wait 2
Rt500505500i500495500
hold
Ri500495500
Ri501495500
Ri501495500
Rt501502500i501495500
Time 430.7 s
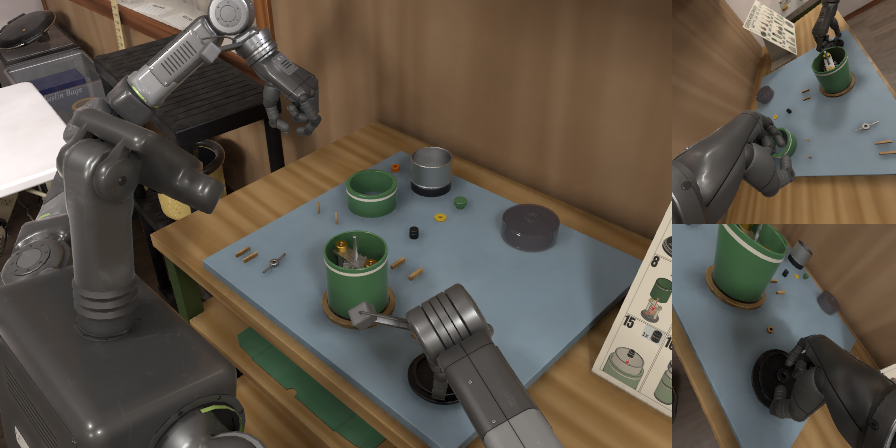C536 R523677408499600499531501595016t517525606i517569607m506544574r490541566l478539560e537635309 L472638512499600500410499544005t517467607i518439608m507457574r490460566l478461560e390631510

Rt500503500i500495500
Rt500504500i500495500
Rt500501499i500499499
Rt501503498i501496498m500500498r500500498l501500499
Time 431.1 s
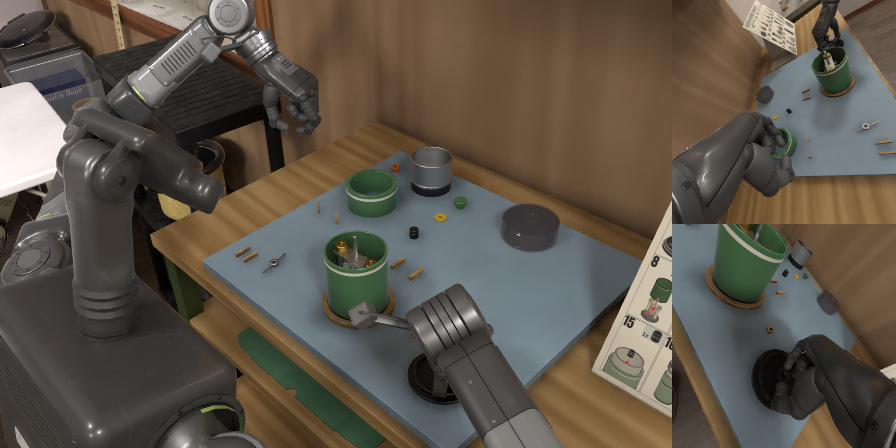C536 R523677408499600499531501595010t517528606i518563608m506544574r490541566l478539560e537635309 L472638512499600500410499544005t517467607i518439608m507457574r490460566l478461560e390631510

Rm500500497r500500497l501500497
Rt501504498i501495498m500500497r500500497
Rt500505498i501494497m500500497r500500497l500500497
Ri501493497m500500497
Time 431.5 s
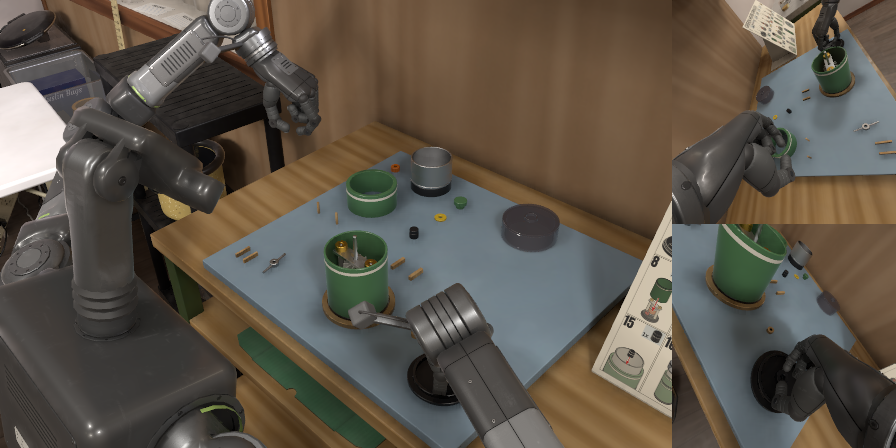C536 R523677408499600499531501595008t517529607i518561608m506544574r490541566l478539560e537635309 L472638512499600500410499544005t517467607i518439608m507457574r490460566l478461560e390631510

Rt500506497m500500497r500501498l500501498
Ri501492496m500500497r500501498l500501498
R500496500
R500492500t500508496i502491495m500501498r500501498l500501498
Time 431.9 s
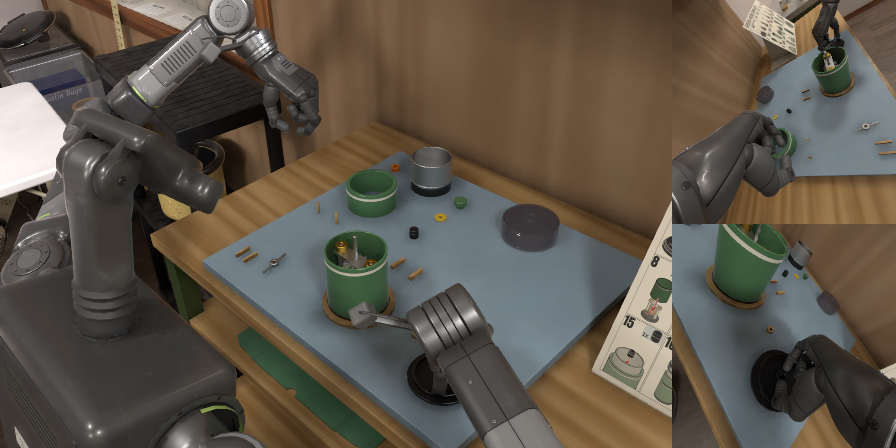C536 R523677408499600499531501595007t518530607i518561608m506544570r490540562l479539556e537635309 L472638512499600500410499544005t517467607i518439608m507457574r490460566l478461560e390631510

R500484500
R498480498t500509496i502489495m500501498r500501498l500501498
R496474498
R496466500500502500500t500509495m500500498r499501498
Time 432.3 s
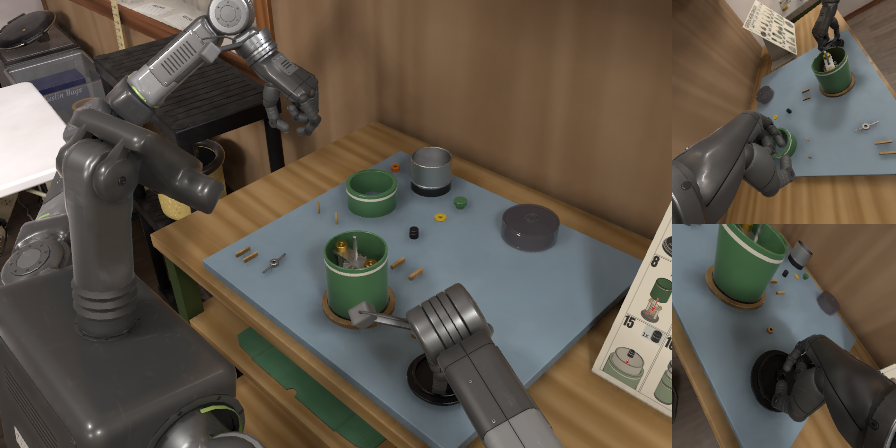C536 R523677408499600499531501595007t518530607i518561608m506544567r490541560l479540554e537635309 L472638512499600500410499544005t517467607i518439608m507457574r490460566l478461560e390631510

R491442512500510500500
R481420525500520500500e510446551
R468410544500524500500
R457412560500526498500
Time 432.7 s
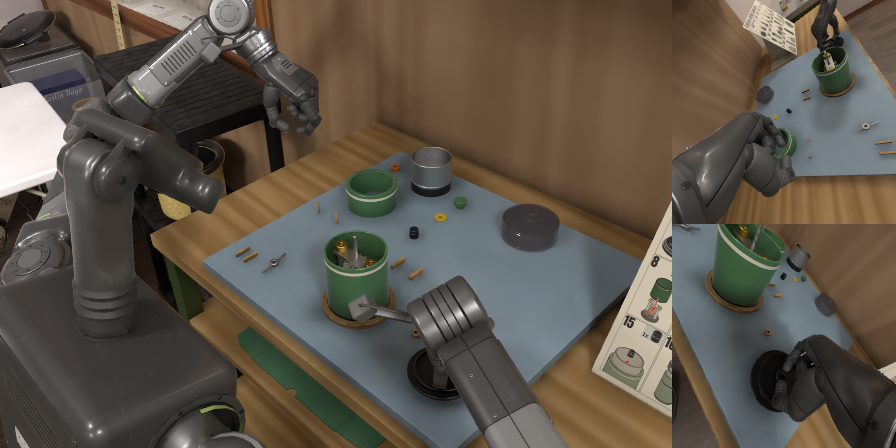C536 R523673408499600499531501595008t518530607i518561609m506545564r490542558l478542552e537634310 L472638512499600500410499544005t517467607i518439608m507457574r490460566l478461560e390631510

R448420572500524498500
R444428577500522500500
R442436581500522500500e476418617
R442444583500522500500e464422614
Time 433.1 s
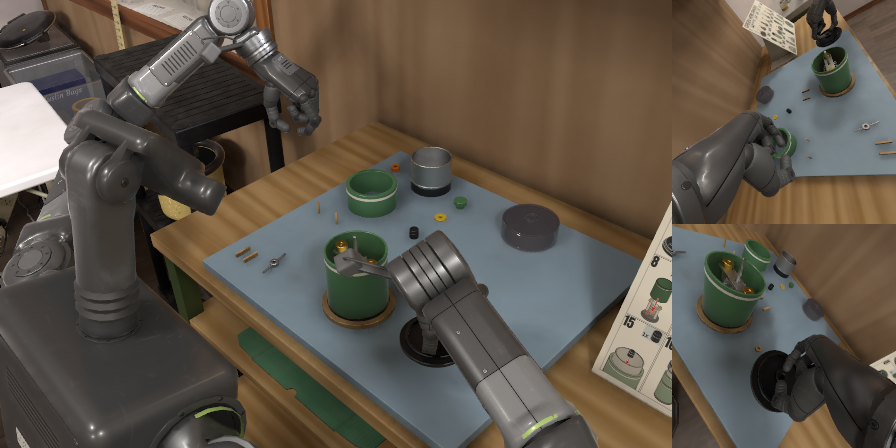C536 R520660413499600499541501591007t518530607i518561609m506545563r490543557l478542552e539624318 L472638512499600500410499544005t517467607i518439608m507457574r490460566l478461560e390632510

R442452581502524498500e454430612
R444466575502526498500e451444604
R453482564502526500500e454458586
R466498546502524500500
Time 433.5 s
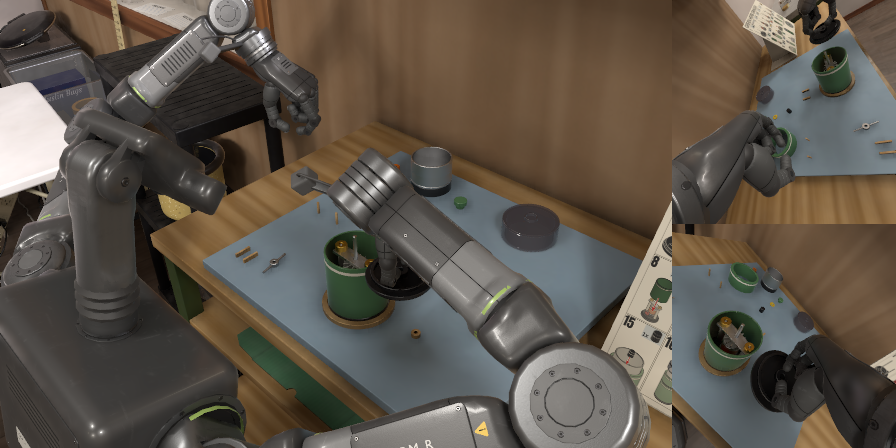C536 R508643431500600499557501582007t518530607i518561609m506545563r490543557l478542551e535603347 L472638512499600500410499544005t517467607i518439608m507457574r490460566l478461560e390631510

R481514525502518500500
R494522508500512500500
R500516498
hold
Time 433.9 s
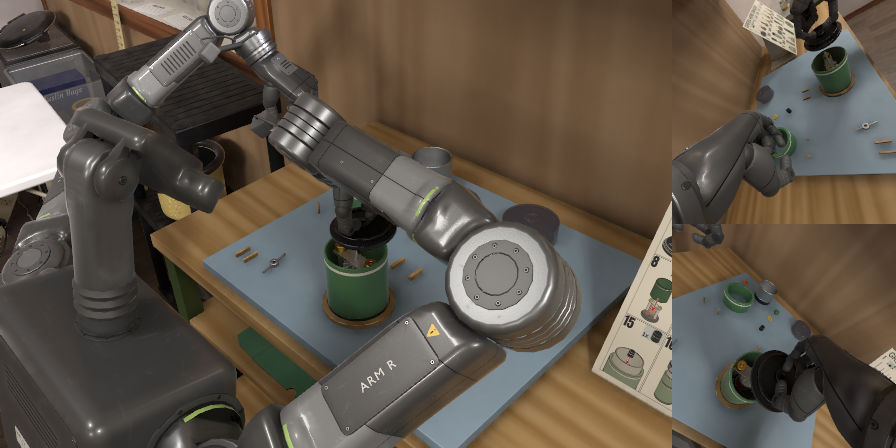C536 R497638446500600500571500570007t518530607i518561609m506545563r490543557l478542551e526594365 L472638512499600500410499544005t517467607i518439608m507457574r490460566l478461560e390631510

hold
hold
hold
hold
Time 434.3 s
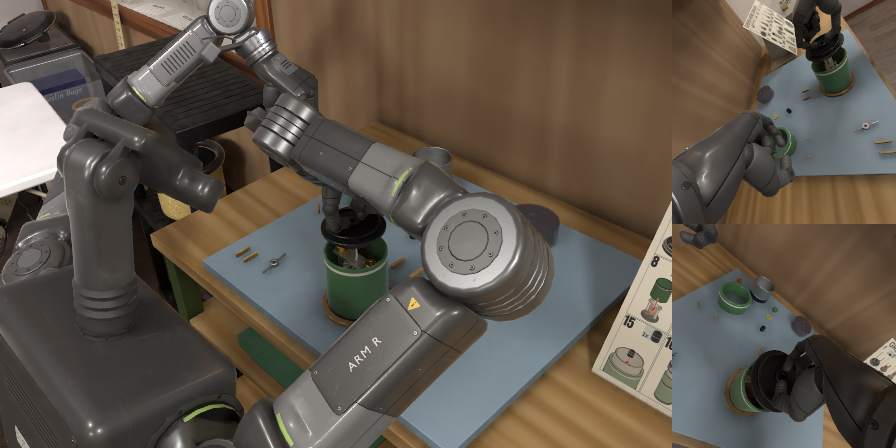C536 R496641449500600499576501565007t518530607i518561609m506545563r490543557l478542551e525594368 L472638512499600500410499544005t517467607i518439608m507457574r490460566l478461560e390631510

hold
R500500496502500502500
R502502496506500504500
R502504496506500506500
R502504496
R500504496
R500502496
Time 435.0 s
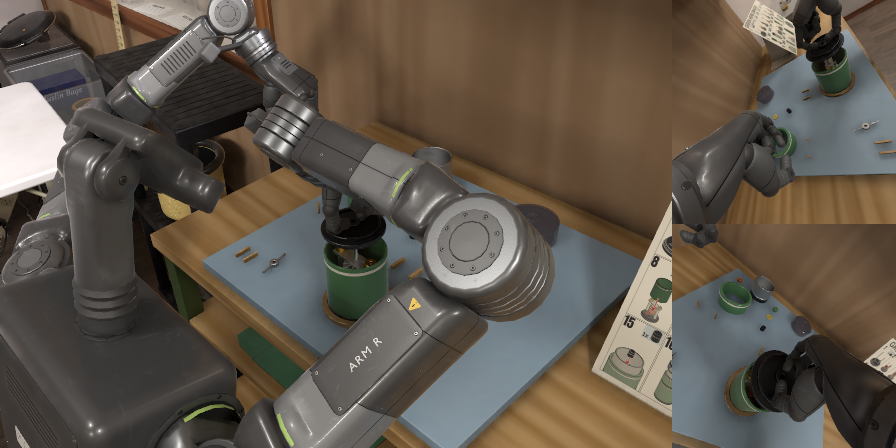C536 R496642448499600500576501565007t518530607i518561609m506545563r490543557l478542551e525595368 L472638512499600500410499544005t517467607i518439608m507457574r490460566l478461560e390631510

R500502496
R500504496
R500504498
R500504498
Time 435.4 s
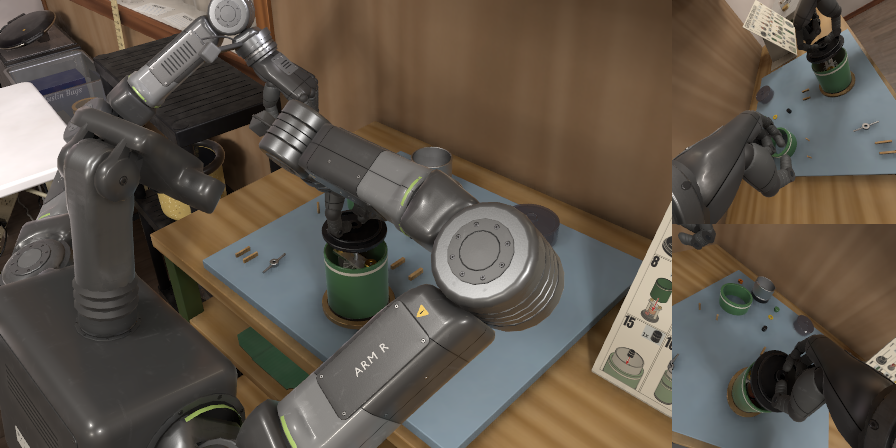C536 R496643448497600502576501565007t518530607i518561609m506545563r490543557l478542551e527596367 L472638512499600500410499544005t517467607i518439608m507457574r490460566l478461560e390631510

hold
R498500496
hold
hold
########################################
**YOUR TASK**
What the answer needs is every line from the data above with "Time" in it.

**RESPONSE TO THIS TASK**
Time 430.7 s
Time 431.1 s
Time 431.5 s
Time 431.9 s
Time 432.3 s
Time 432.7 s
Time 433.1 s
Time 433.5 s
Time 433.9 s
Time 434.3 s
Time 435.0 s
Time 435.4 s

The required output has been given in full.